442 – Epilogue: 4


I popped the question to Lena one afternoon in Gainesville over frozen yogurts. (“Popped” may not be exactly the right word — she knew it was coming — but that was when I did the one-knee/ring thing.) I had run out to the TCBY and asked the girls there to hide Lena’s ring in the bottom of her cup. They were very excited about it. I brought it home and we sat on the sofa chatting about going to Disneyworld and quietly eating our frozen yogurts. As she reached the bottom, Lena screwed her face into a grimace and said, “What the hell is this crap in my yogurt?” Later came the knee and the happy tears and lots and lots of sex.

So it was with much amusement that I read about Reed Harris and Kaitlin Whipple, a couple from New Mexico who found themselves sharing similar, if not identical circumstances.

Reed took Kate and a couple of other friends to Wendy’s for frosties. (If you don’t know, Wendy’s is a burger joint that sells a thick ice cream milk shake called a frosty. It’s thick enough that you have to eat it with a spoon — your brain would implode if you tried to move it up a straw.) Reed had the person who prepared the shake hide his engagement ring to Kate in her frosty. The other couple knew what Reed was up to, and the excitement around the table to uncover the ring was so high that they all three challenged the unsuspecting Kate to a frosty-eating contest. Kate won hands-down, slurping her shake in record time.

Everyone waited, then stared, then started checking their own cups… all to no avail. The trip ended in the emergency room, with a keepsake X-Ray that the happy couple will undoubtedly want to show to their children. 

With a steady diet of lots of fiber and plenty of prune juice, Kate pooped out her ring soon after. 

What’s the hell is this crap in my frosty? That’s your ring dear. Congratulations.

10 Responses to 442 – Epilogue: 4

  1. Wow!!!

    Congratulations to you both! 🙂 May you be at least as happy after the event as you are now 🙂

  2. That was an episode on 2 & 1/2 Men this week (pooping an engagement ring out).

    My engagement story is a bit backwards of yours and includes no food… we were having the lots and lots of sex when I just asked the question. She said yes and without missing a beat I replied “I suppose this means I have to buy you a ring now…” I was a struggling video producer in those days and didn’t have $10 to my name. Needless to say, she did get a ring and a few years later I made up for it by getting her a really nice ring.
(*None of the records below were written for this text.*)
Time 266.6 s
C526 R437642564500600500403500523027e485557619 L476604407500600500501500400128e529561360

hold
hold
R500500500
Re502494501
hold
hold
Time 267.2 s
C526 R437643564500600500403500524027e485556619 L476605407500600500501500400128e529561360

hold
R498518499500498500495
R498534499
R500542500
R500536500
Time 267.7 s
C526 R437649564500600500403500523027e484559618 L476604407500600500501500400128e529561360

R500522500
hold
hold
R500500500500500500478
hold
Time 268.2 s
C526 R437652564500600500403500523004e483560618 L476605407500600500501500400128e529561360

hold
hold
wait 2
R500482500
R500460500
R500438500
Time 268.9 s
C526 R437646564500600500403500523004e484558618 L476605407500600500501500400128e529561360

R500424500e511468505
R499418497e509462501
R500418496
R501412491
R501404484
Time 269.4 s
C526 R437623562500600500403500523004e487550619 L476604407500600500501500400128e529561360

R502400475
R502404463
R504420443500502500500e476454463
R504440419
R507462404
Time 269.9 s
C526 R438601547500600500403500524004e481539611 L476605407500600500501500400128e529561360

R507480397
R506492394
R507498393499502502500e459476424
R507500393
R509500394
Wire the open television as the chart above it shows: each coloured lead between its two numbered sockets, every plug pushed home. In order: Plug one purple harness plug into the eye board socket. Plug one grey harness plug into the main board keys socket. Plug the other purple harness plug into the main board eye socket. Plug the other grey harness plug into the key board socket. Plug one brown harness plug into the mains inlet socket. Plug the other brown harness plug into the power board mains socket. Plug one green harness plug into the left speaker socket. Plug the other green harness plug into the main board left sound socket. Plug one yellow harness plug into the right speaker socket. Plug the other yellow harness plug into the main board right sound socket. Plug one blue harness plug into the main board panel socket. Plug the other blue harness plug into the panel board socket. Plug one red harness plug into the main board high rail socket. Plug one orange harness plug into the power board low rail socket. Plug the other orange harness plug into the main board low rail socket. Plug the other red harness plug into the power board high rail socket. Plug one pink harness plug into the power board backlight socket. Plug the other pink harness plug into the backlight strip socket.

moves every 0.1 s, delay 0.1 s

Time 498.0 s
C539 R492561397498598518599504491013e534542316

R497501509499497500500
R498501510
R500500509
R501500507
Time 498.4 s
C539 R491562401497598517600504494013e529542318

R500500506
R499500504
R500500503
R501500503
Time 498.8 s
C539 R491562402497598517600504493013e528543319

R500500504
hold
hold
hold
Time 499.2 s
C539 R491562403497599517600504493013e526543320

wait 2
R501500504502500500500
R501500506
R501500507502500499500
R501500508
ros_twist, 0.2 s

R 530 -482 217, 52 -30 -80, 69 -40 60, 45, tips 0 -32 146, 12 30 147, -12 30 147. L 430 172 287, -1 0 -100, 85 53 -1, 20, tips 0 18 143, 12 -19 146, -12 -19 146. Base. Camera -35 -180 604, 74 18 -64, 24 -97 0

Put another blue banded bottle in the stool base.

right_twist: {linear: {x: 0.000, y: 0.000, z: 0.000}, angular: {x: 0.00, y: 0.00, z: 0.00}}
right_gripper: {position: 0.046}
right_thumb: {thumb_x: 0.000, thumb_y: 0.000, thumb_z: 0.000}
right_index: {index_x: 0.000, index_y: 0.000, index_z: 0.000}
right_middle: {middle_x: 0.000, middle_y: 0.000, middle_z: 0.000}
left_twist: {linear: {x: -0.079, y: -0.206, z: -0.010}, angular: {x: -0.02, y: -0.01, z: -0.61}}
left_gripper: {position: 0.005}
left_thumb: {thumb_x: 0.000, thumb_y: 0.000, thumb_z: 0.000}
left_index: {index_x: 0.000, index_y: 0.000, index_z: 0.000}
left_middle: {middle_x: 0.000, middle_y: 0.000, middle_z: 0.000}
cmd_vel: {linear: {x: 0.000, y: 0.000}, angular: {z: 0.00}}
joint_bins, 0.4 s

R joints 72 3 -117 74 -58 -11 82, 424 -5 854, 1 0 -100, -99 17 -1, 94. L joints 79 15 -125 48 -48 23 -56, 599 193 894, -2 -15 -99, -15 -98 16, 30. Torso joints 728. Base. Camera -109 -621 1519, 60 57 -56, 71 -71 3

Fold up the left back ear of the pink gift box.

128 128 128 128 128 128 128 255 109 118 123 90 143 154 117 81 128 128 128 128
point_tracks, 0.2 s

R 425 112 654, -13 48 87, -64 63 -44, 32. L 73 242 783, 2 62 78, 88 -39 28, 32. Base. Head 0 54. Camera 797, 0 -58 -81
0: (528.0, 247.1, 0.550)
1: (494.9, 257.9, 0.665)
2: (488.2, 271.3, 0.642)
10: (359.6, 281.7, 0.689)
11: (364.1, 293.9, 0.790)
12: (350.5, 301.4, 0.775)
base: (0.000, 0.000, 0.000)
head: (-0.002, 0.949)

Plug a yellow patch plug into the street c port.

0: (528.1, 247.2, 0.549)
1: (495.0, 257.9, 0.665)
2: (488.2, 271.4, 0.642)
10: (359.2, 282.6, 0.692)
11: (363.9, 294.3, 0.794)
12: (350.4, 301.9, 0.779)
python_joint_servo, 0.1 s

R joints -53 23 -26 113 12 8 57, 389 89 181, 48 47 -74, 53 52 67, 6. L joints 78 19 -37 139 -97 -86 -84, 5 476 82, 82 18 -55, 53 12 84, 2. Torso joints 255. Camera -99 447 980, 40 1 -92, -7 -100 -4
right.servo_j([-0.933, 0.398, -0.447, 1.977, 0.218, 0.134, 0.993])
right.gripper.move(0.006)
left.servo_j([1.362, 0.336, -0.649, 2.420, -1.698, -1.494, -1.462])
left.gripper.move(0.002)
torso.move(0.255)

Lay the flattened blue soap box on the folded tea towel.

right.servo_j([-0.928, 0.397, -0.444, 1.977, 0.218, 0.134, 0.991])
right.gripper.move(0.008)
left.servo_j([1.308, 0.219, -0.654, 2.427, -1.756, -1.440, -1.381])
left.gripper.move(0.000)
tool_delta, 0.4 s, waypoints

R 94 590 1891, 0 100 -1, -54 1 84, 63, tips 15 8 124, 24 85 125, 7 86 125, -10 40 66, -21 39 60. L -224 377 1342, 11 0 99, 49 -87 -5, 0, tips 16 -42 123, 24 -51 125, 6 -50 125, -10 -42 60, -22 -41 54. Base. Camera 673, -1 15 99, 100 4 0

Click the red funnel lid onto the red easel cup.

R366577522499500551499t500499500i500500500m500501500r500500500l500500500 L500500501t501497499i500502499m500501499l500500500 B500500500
Everything worked out it seems as 27 years later we’re still married (though we do ask why sometimes! 🙂 )

  3. It brings a feeling of joy into my heart every time I read myself in a comic. I just wonder if you think about me as you write it or if it has become so ingrained at this point that you don’t even notice it? 😀

  4. @Byron: That is the first time I think I have ever seen you mention your wife! I had kinda decided you were divorced. Glad I was wrong, and Big Gratz on the 27 years!

    @Tonya: I think of you and Ro every time. 🙂

  5. Ha. From abandonment (Sad Face…although I’m sure that Martin will run through lots of Fleece’s sisters, also Fleece, until he finds one that’s PERFECT… 😀 ) to a proposal! Congrats, guys!

    And let this be a lesson to all of us…sometimes the crap in your ice cream IS a hair or a chopped nut. And sometimes it’s the key to the rest of your life. 😀


  6. lol too funny beautiful girl going for power and money.congrats on the proposal my wife and i have been married 15 years now , we have 3 beautiful daughters and i wouldnt change a thing.it was her that asked me to get married and she did it when she knew i would be most vulnerable to saying yes,we were in the middle of having sex (what was i gonna say no?) so i guess that it was kinda conniving on her part but we’re still together and happy. hope you have many more happy years together.

  7. Sex isn’t always the best time to expect a happy answer. I broke up with my last girlfriend right after sex, when she asked why I never told her I loved her and my only response was “Cause I don’t.” Funny story, I later married her best friend. And we’re perfectly happy. We didn’t have any big engagement hooplah, we were just in bed one night and she said, “So I guess we should get married,” and I said, “Yeah, I don’t see it going an other way.” Fairly casual, but that’s why we get along so well.